Politiques du réel

L’intuition réaliste la plus forte en 2022 – celle qui va résister au temps futur – est celle qui nous recommande d’agir en harmonie avec la Nature. Cette puissance de révolution de nos modèles sociaux productifs dont le sens est porté par cette génération d’enfants, d’adolescents et de jeunes éco-résistant-e-s va constituer le socle de nos croyances collectives. C’est en effet par une Nature méprisée, des impacts profonds sur l’humain, des technologies de consommation plus prédatrices et la blessure dans nos corps sensibles que la domination du système de l’extractivisme se remarque comme des marques au fer rouge sur le visage du nouveau monde.

Cet âge du thermo-industriel se fissure de partout et les jeux des générations sans futurs sont maintenant tournés vers des catastrophes écologiques complexes.

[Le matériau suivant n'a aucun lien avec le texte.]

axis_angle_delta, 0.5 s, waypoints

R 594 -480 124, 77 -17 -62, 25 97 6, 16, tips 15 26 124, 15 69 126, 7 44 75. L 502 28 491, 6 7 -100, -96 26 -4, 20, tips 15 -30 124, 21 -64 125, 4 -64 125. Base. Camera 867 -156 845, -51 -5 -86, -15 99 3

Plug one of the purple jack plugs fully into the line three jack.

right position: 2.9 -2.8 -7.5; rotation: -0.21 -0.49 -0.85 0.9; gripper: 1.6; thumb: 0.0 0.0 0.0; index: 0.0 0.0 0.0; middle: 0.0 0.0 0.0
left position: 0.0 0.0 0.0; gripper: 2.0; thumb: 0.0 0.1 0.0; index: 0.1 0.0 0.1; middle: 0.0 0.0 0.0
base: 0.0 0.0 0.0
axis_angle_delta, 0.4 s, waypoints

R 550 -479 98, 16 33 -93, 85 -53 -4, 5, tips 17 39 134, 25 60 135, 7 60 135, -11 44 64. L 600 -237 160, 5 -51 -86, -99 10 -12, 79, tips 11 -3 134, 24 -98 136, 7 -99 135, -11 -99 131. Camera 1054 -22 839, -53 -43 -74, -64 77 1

Nous – générations x et y – ne serons alors que des passeurs depuis les ténèbres du monde capitaliste ancien. Ses fondements idéologiques progressivement détruits (exploitation infinie des ressources, contrôle des performances des corps et des cognitions sociales, repli sur soi et travail à la chaîne), il va rester ce vide, cet entre-deux, ce monstre nihiliste ou cet espace-temps intermède dans lequel un suspens politique se maintient.

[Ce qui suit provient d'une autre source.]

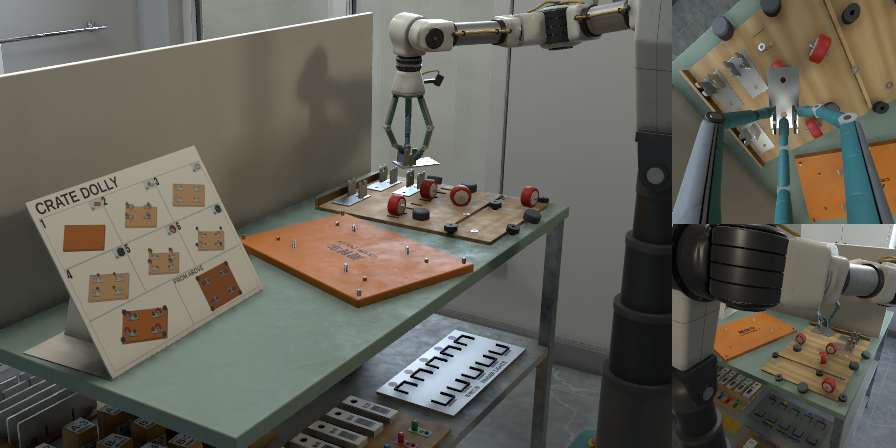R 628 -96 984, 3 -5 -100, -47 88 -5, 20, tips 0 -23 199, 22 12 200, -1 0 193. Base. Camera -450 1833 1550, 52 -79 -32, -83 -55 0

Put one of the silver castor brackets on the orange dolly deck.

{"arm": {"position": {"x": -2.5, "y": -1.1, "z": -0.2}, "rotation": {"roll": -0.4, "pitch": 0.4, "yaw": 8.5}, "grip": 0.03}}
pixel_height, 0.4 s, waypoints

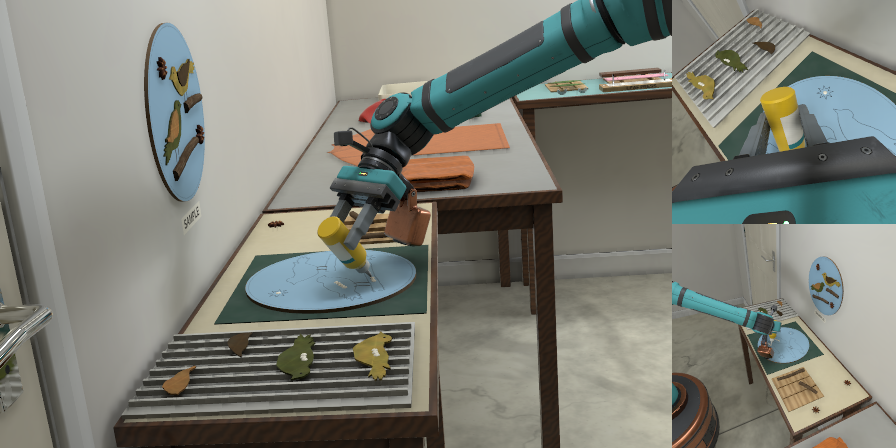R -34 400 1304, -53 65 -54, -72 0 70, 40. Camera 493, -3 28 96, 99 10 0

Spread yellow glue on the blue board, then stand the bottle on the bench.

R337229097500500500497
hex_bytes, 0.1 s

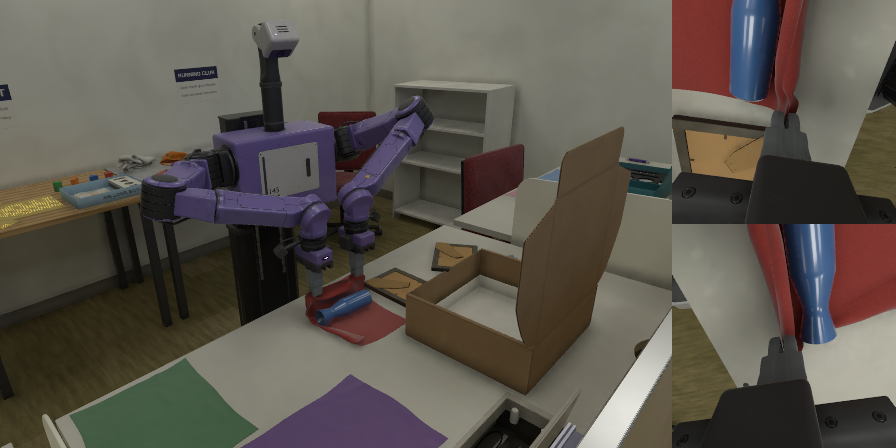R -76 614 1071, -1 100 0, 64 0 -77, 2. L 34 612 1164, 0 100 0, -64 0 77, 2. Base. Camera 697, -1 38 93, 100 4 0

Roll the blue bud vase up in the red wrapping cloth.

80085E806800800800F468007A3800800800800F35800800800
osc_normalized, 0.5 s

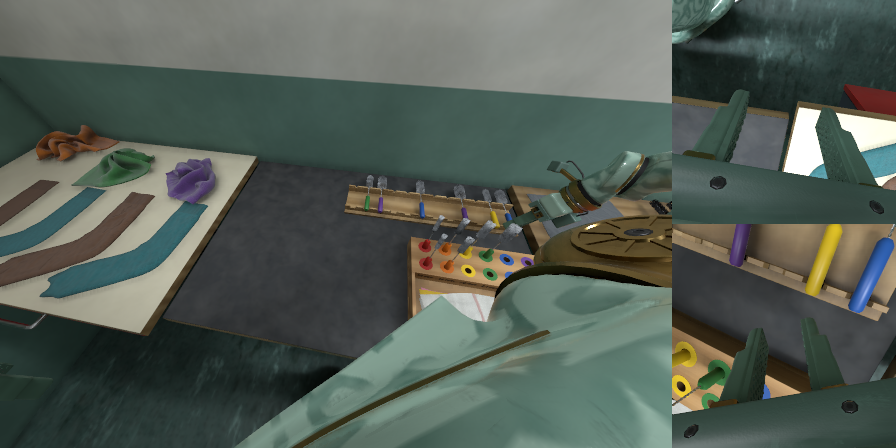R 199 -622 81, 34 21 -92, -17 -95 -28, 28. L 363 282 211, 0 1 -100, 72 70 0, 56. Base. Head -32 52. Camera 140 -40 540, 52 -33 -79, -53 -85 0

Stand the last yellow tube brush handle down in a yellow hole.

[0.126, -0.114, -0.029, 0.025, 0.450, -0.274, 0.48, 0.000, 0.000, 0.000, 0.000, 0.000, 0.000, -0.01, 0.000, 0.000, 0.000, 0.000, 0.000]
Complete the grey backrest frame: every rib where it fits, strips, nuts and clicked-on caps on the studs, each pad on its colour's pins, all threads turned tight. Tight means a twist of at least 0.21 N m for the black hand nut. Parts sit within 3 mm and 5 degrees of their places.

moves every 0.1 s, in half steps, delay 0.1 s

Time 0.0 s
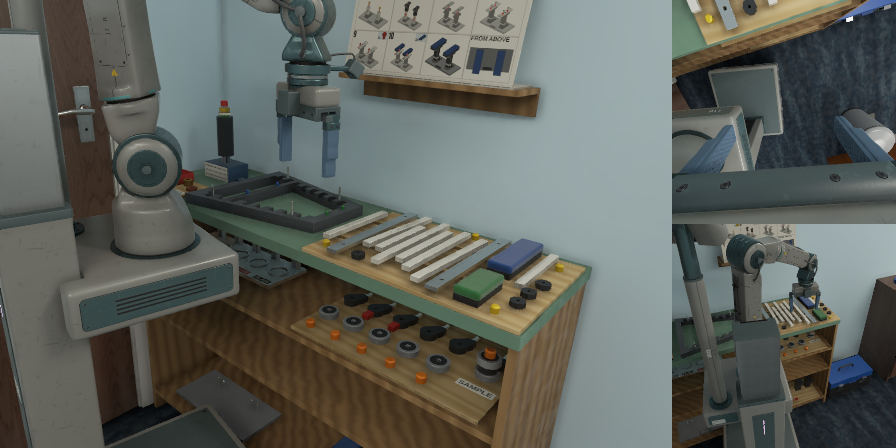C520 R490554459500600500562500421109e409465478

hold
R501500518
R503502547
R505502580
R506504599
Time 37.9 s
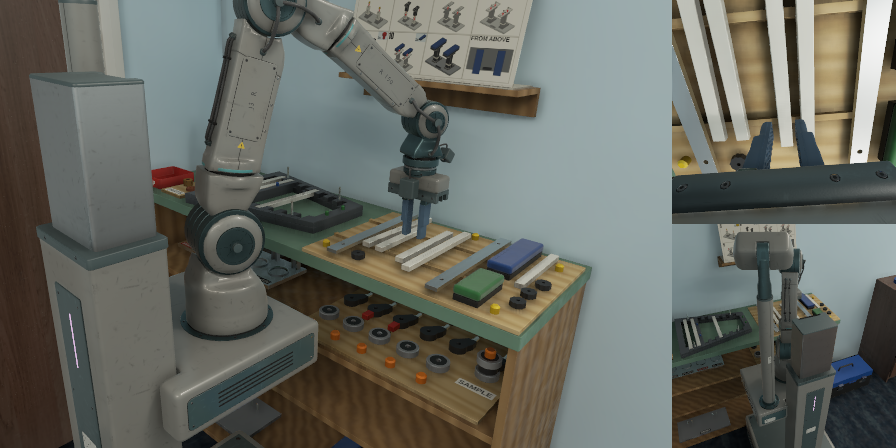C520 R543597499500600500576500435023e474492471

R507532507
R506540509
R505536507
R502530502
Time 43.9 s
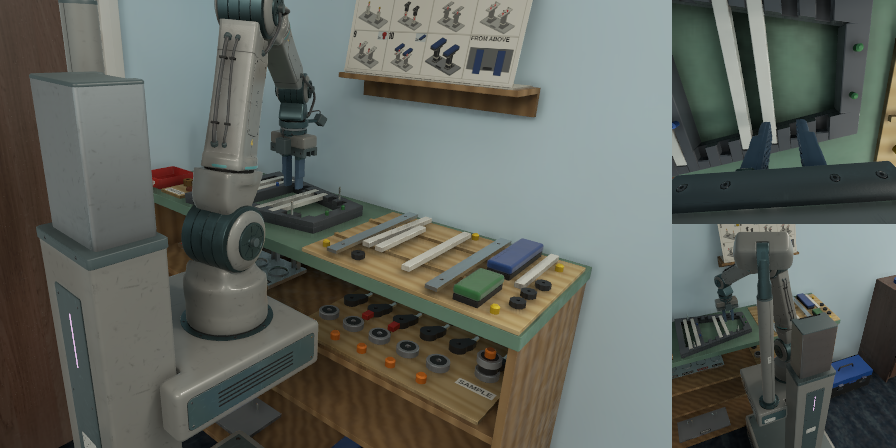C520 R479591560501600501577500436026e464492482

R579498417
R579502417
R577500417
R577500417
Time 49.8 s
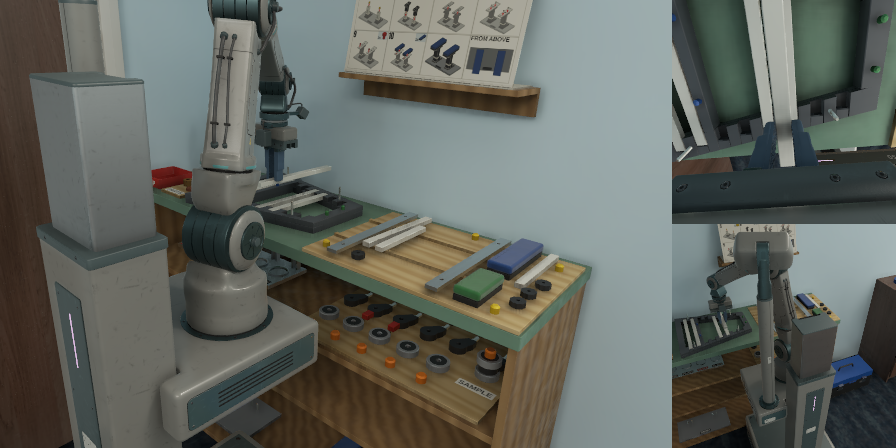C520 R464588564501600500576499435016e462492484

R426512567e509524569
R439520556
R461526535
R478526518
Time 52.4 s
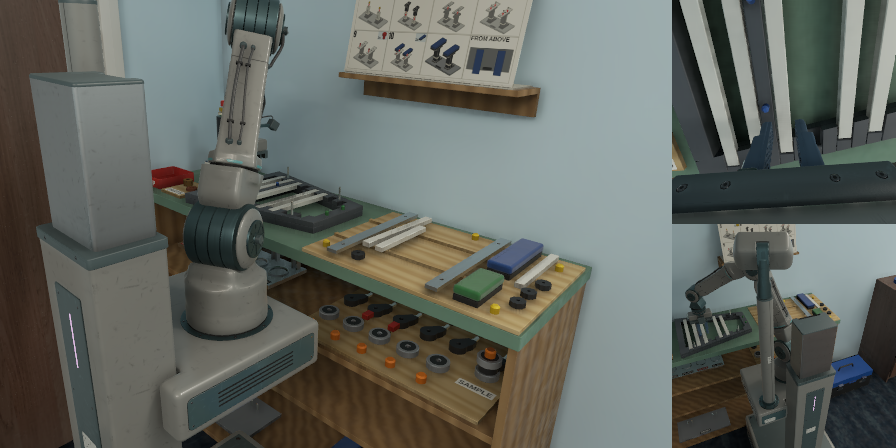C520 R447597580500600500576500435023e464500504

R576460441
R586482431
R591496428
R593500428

L’inquiétude dramatique est là. Quand nous constatons l’absence de remise en cause de nos modes de vie socio-économiques, quand jamais la vie d’un monde aussi beau n’a été suspendue à une telle masse de décisions. L’évidence frappe, elle est décisive et terminale, comme la mort ou la naissance ; l’évidence d’une loi naturelle qui s’impose aux grandes industries du plaisir et de la haine. Et le repli sur soi du néo-libéralisme n’est plus jamais une solution ; il représente l’aporie ultime d’un système capitaliste fanatique, sa contradiction finale.

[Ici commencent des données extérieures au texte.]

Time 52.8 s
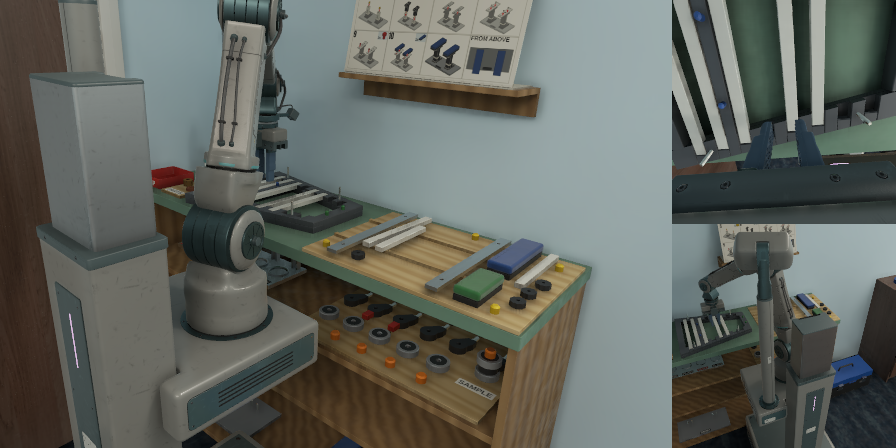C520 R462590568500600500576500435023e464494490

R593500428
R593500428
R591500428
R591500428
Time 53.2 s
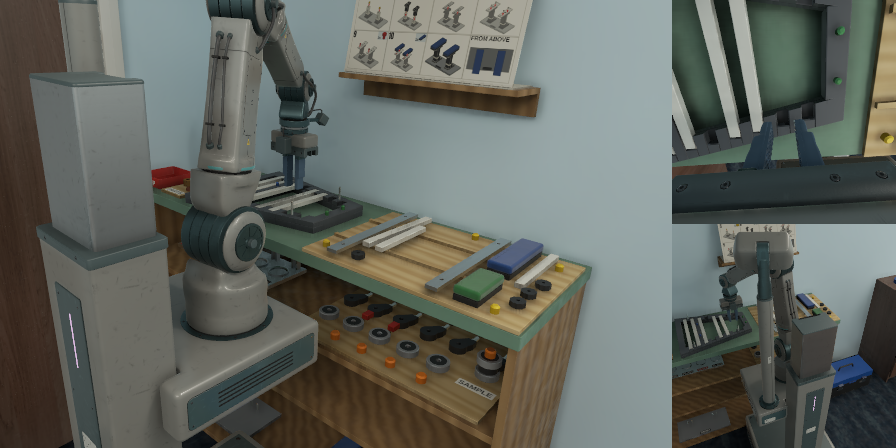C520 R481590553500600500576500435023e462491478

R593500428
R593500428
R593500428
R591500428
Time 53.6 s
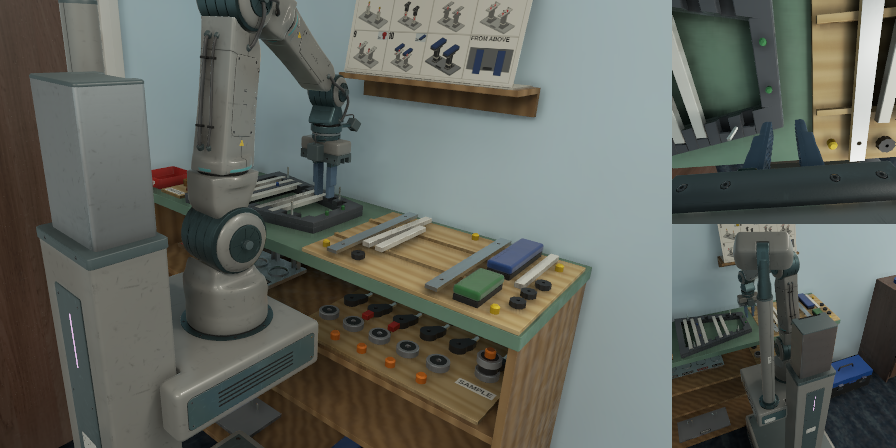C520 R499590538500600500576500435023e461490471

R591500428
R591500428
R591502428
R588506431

Ces générations qui viennent inventent un autre futur, que celui dicté par des fonctionnalités de grands systèmes (grandes écoles, industries, capitaux) car elles suivent le chemin naturel d’une planète monde débarrassé des complexes et trajectoires thermo-industriels. Elles vivrons dans la lumière des passeurs, des funambules, des éco-féministes, des radicaux et des révolutionnaires qui défendent partout la vie contre la haine , la Nature contre l’industrie lourde et la mauvaise conscience des puissants. Pourquoi la politique de la Nature est-elle devenue la seule politique réaliste du 21°siècle, parce que le monde et la Nature changent à toute vitesse et courent à leur perte, parce que l’humanité ne peut pas vivre sans son habitabilité, ses milieux vitaux ; son monde de terres, d’eaux, de feux et d’air.

Dans cette géographie de l’abîme, il ne reste rien du monde ancien que ce goût du regret, sanglant, métallique, ses chaînes de produits conditionnés en supermarchés, ses grands bâtiments usines où la mort en batterie règne et détruit le vivant … Quand travailler rime à détruire, quand vivre consiste à reproduire des conditions de vie aberrantes, refusons de travailler, refusons le monde affreux qu’ils promettent. Les territoires de la Nature peuvent se renouveler, puiser leurs forces naturelles par le renouvellement des modèles de travail respectueux des éléments fondamentaux du vivant. Faire le pari du vivant et de la vérité doit être toujours là comme un moyen d’action autour de nous, comme ce geste qui sauve l’humain comme l’anima, la bête comme la machine.